Hello, darklings!
Nanowrimo is complete, and I wanted to share two things I super love when I go into nanowrimo with a fresh idea:
World Building and Rough Drafting.
I adore world building. I love to immerse my imagination in new environments and strange, new worlds. I love seeing them in movies, playing through them in video games, reading about them, and I love creating them.
I love how fantasy worlds lets us create new peoples and cultures. I enjoy thinking how certain species would adapt to their biomes. I like the challenge of figuring out interactions, governments, food chains, environmental challenges, and more. This stuff makes me giddy to create.
I could go on and on about things I do to create worlds, but I’ll spare it for other posts that deal with just that subject. Just know that to make a convincing world, people, and/or species, your best bet is to study some biology, geography, and history. National Geographic is great for all of this. Nature documentaries, too. Absorb other people’s created worlds. The Hobbit and Lord of the Rings, the Dark Crystal, Star Wars, Star Trek, Subnautica, DnD, Witcher, and just anything you can get your hands on will help you expand your imagination to new horizons and ideas.
I love the puzzling of making things work. What can be believable while being fantastical? What can pull my readers into an adventure that transport them to a new place entirely? What problems can I create for my characters in this setting?
Just adore it to pieces. When it comes down to the sitting and writing part, the rough draft is definitely my favorite.
Now, it’s not my favorite part to read, because of all the glaring errors, but it’s the stage or story writing where it is pure muse-dom and idea rambling.

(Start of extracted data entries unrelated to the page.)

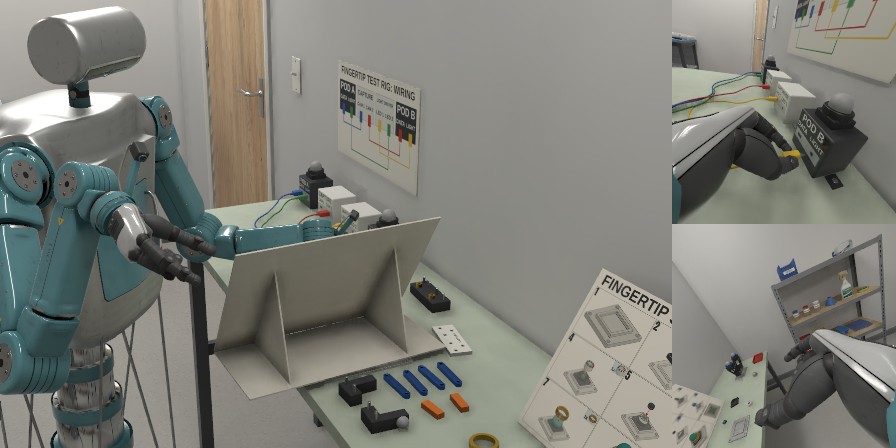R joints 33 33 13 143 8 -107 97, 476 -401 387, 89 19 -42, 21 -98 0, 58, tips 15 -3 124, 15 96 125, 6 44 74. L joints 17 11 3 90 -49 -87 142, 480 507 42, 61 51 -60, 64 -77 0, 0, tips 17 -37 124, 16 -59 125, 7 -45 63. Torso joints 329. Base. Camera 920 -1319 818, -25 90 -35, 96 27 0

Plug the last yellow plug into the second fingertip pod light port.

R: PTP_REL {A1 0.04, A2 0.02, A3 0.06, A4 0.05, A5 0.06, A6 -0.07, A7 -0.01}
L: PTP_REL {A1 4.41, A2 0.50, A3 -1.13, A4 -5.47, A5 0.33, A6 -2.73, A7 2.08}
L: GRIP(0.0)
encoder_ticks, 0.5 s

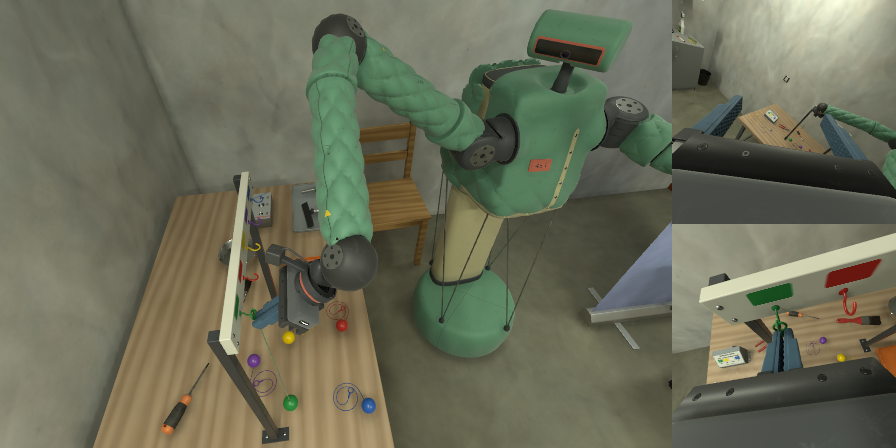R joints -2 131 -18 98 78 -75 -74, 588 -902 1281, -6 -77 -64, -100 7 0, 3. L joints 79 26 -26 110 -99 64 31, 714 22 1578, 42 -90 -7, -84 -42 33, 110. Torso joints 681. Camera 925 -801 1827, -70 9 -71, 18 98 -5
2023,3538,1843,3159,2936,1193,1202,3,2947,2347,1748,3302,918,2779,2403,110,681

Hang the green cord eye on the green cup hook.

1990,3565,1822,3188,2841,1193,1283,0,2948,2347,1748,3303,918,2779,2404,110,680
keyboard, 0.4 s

I get some great nuggets by getting out of my own way and just writing. There’s no stress for perfection. I don’t have to reread something ten times to figure out how I need to fix it. There’s just blank pages and notes and worlds of possibilities for how this new writing journey is going to surprise me.
Mind you, rough drafting is still work! It’s simply much easier work for me than trying to make the puzzle pieces fit. While not effortless, it takes less effort for me than organizing, trimming, adding to different pages, or hunting on the Word Hippo site for just the right word to use. Admittedly, most of the time, my first draft is so messy it gets a complete rewrite.
But it doesn’t change my love for this stage where, sometimes, I’m just as curious what will happen to the characters as any reader would be.
Stay safe and warm, my little crowlings, and build some worlds.